A better way might be to use _node_index_node($object) where $object is the node you have just created/edited and is passed in to your custom action by the trigger/actions system (you will have set the action's 'type' = 'node').

HTH,

Ariesto’s picture

Priority: Normal » Minor

Thanks for your help gpk. I successfully wired the node_update_index() function to the action module. I don't have time right now, but hopefully sometime in the future I'll do the more precise solution you suggested above.

gpk’s picture

For reference, here is the code I am currently using to force nodes to be indexed immediately on node creation/update:

immediate_index.module

/**
 * Implementation of hook_action_info()
 */
function immediate_index_action_info() {
  return array(
    'immediate_index_index_node_action' => array(
      'description' => t('Index post'),
      'type' => 'node',
      'configurable' => FALSE,
      'hooks' => array(
        // We can't use the 'presave' $op since the action of indexing a node
        // retrieves the node from the database, i.e. the action needs to take
        // place after saving the node.
        'nodeapi' => array('insert', 'update'),
        // Could in princple add any/all of the hook_comment() actions, i.e.
        // insert, update, delete, publish, unpublish.
      )
    )
  );
}

/**
 * Implementation of a Drupal action.
 * Indexes a node.
 *
 * This actually gets invoked via the trigger_nodeapi (and potentially
 * trigger_comment) hook implementation, i.e. after search_nodeapi has
 * marked the node as needing to be reindexed. 
 */
function immediate_index_index_node_action($node, $context = array()) {
  // If search.module is not enabled then do nothing.

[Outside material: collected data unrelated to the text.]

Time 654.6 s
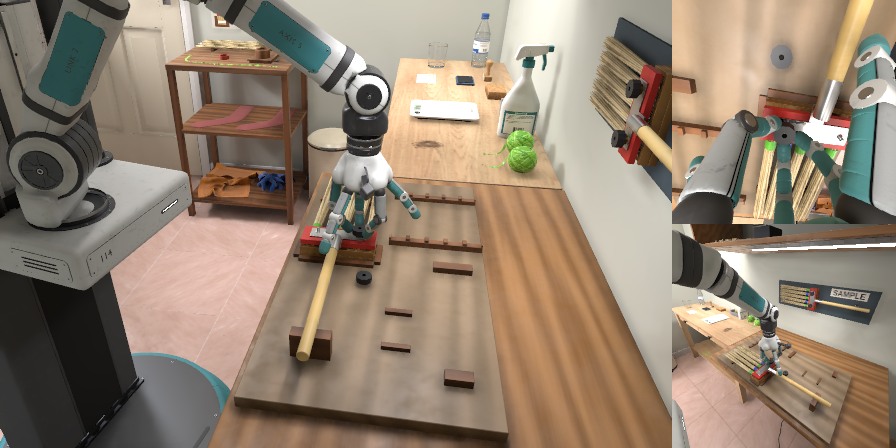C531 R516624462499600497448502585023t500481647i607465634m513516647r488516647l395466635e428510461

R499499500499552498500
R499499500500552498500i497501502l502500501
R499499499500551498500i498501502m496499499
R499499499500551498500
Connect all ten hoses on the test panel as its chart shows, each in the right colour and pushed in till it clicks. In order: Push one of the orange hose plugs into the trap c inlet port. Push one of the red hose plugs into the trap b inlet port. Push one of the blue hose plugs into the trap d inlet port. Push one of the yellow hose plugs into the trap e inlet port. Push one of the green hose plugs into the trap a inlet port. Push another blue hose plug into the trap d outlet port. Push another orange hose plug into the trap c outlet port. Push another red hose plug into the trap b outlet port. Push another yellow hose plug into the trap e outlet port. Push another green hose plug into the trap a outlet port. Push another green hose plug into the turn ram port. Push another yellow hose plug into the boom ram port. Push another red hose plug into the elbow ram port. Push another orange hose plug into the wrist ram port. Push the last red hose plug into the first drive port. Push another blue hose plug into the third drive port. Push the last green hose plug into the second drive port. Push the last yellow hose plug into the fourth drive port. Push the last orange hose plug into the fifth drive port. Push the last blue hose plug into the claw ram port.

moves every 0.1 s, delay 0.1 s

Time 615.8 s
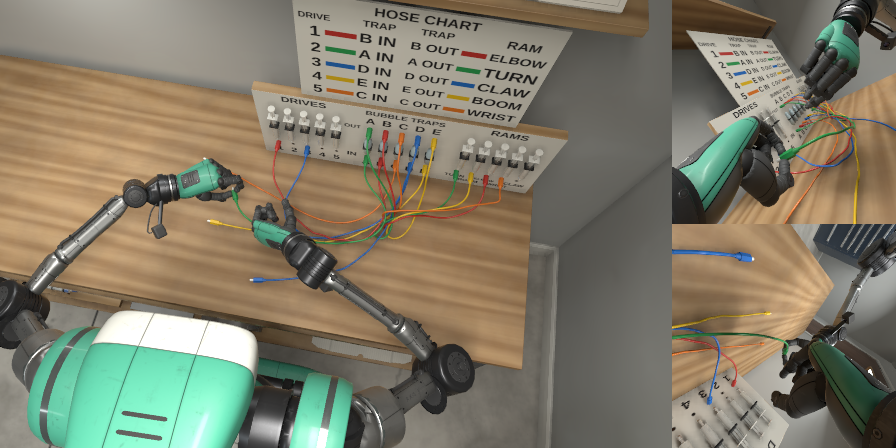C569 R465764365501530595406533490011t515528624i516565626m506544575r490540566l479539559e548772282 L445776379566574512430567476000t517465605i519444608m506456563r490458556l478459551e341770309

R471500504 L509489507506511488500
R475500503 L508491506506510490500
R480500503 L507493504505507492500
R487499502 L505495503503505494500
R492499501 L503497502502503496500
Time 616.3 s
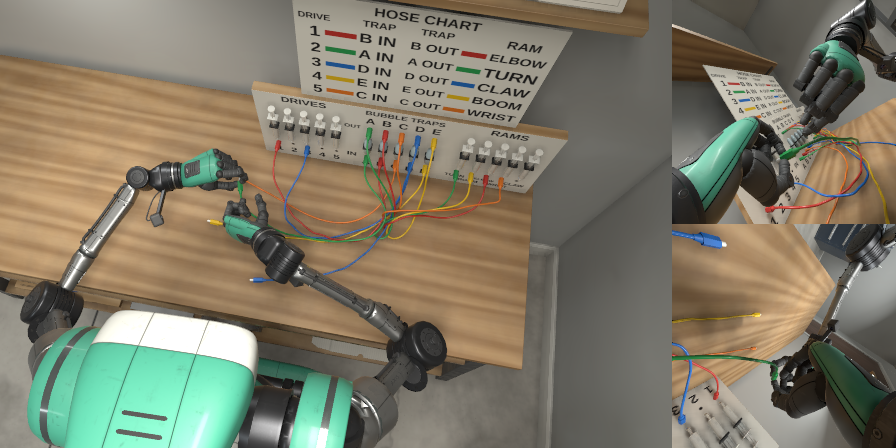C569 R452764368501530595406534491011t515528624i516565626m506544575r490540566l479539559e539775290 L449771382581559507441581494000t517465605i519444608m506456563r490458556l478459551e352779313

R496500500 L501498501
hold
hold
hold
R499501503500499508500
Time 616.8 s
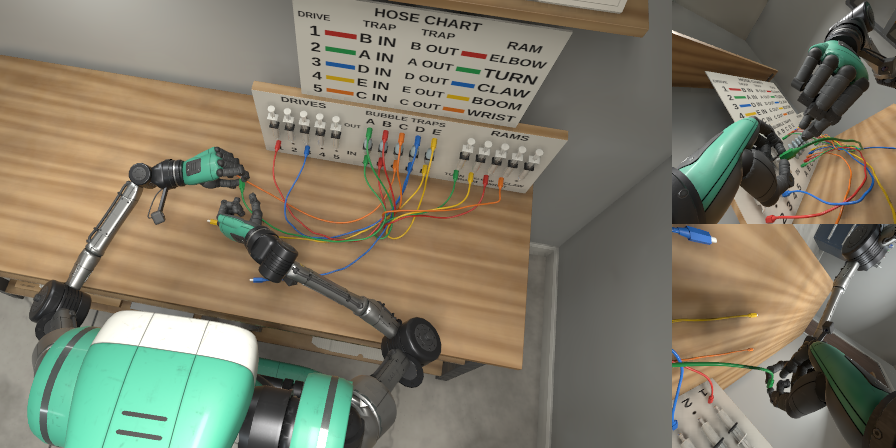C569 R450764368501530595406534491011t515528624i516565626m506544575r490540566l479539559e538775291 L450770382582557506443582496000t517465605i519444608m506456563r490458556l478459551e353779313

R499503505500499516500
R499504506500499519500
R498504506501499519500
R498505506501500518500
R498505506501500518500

Could alternatively
  // put this functionality in a separate module with search as a dependency.
  if (module_exists('search')) {
    // Need to reset the static node cache!
    node_load(NULL, NULL, TRUE);
    global $user;
    // Save current user
    $current_user = $user;
    // Carry out indexing as anonymous user, for compatibility with CCK content
    // permissions module.
    // Avoid logging the user out in the event something goes wrong (e.g. a
    // drupal_goto() in a PHP node).
    session_save_session(FALSE);
    $user = drupal_anonymous_user();
    _node_index_node($node);
    watchdog('action', 'Indexed @type %title.', array('@type' => node_get_types('name', $node), '%title' => $node->title));
    // This is an essential final step of the indexing process.
    search_update_totals();
    // Restore current user.
    $user = $current_user;
    session_save_session(TRUE);
  }
}

This would also need a .info file of course, which I leave as an exercise for the reader ;-)

Also note that there is a risk (albeit tiny) of typos in the code above because I've renamed the module and therefore have slightly edited the code from what I have running live.